Athira Pharma Inc. (NASDAQ: ATHA) is developing a platform to support the discovery of treatments for various neurological diseases and conditions, including multiple NDDs. The lead candidate in the company's pipeline is fosgonimeton, which is currently in clinical trials to treat Lewy body dementia (LBD), Parkinson's and Alzheimer's.

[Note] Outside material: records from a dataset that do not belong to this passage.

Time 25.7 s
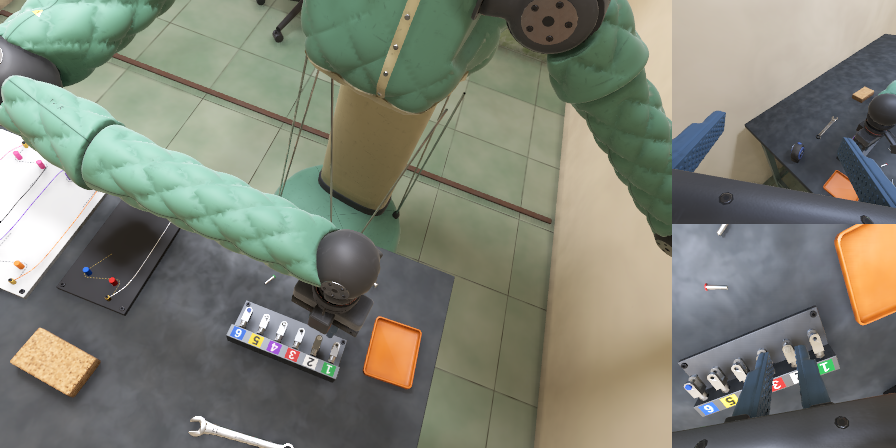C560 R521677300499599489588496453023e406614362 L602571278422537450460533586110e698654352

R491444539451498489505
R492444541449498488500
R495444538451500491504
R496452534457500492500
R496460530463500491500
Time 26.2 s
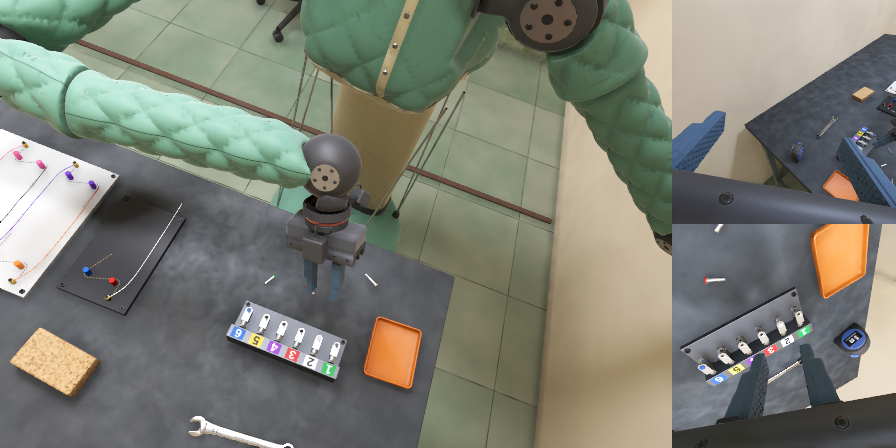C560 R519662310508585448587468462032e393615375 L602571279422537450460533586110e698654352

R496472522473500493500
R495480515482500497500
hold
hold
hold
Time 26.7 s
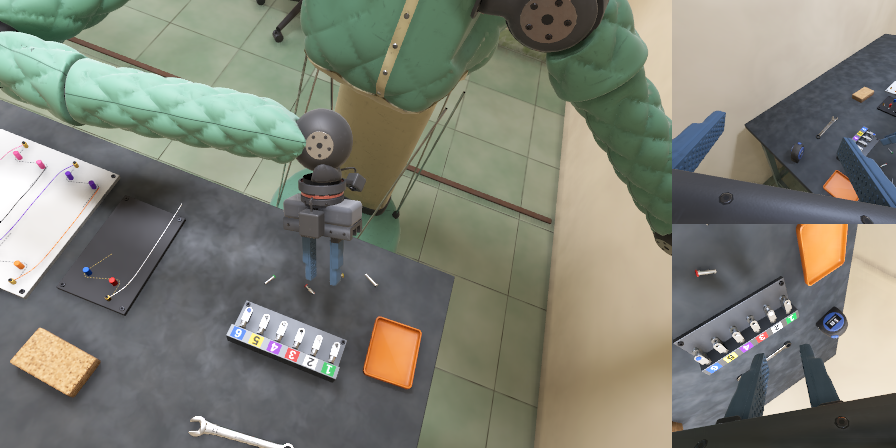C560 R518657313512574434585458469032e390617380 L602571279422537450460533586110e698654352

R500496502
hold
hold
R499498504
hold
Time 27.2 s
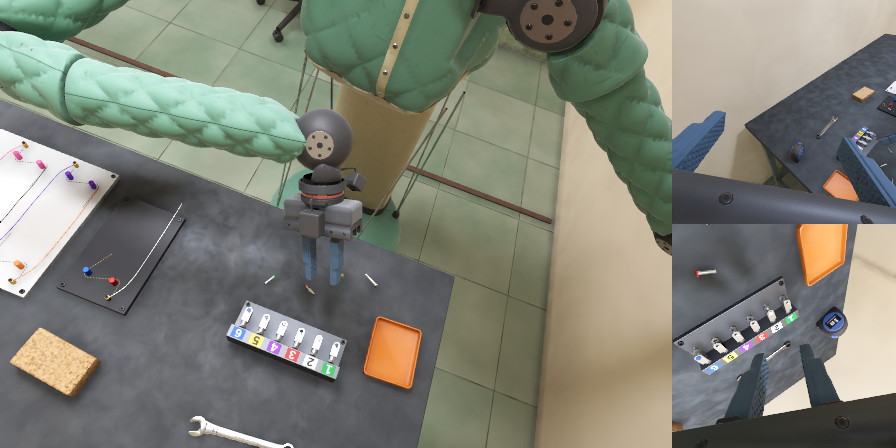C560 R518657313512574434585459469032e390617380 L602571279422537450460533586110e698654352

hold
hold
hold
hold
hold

The drug candidate is currently in Phase 2 and 3 trials to treat Alzheimer's and in Phase 2 trials for Parkinson's disease, dementia and LBD. Athira is also developing ATH-1020 for neuropathic pain and NDDs and ATH-1105 to treat ALS.
Coya Therapeutics Inc.
Coya Therapeutics Inc. (NASDAQ: COYA) develops treatments that target regulatory T cells, or Tregs, to treat Alzheimer's and ALS. The company has linked dysfunctional Tregs with inflammation in the brain, implicated in multiple NDDs.
In an open-label study of COYA 301, an investigational low-dose interleukin-2 (IL-2) designed to reduce inflammation, COYA 301 increased Treg function while halting cognitive decline in Alzheimer's patients. The topline results from a randomized, double-blind, Phase 2 study with low-dose IL-2 should be released in summer 2024. A proof-of-concept, open-label study in ALS patients revealed that COYA 302 significantly improved Treg function.
COYA 302 combines COYA 301 with a proprietary formulation of abatacept, a drug sold under the brand name Orencia to treat rheumatoid arthritis and other autoimmune diseases. Over 48 weeks, the COYA 302 study found no decline or minimal decline in ALS symptoms, as measured on one scale commonly used to measure the severity of ALS symptoms. The company plans a randomized, double-blind, Phase 2 trial in the first half of 2024.
Investing in biotechs targeting NDDs
Recently, many biotech stocks have soared following promising results from clinical trials. Unfortunately, the sector can sometimes be extremely volatile, requiring investors to invest carefully.
However, what's interesting about investing in biotech companies is that they allow investors to support the battle against the specific neurodegenerative disease(s) they want to help fight. After all, most investors know at least one person who suffers or has suffered from one of these devastating illnesses.
With some due diligence and close attention to individual stocks in the biotech sector, investors may be able to uncover companies that are not only long-term winners but can also help treat the illnesses they are most concerned about.
Ari Zoldan is CEO of Quantum Media Group LLC, and Coya Therapeutics is a client of Quantum Media Group.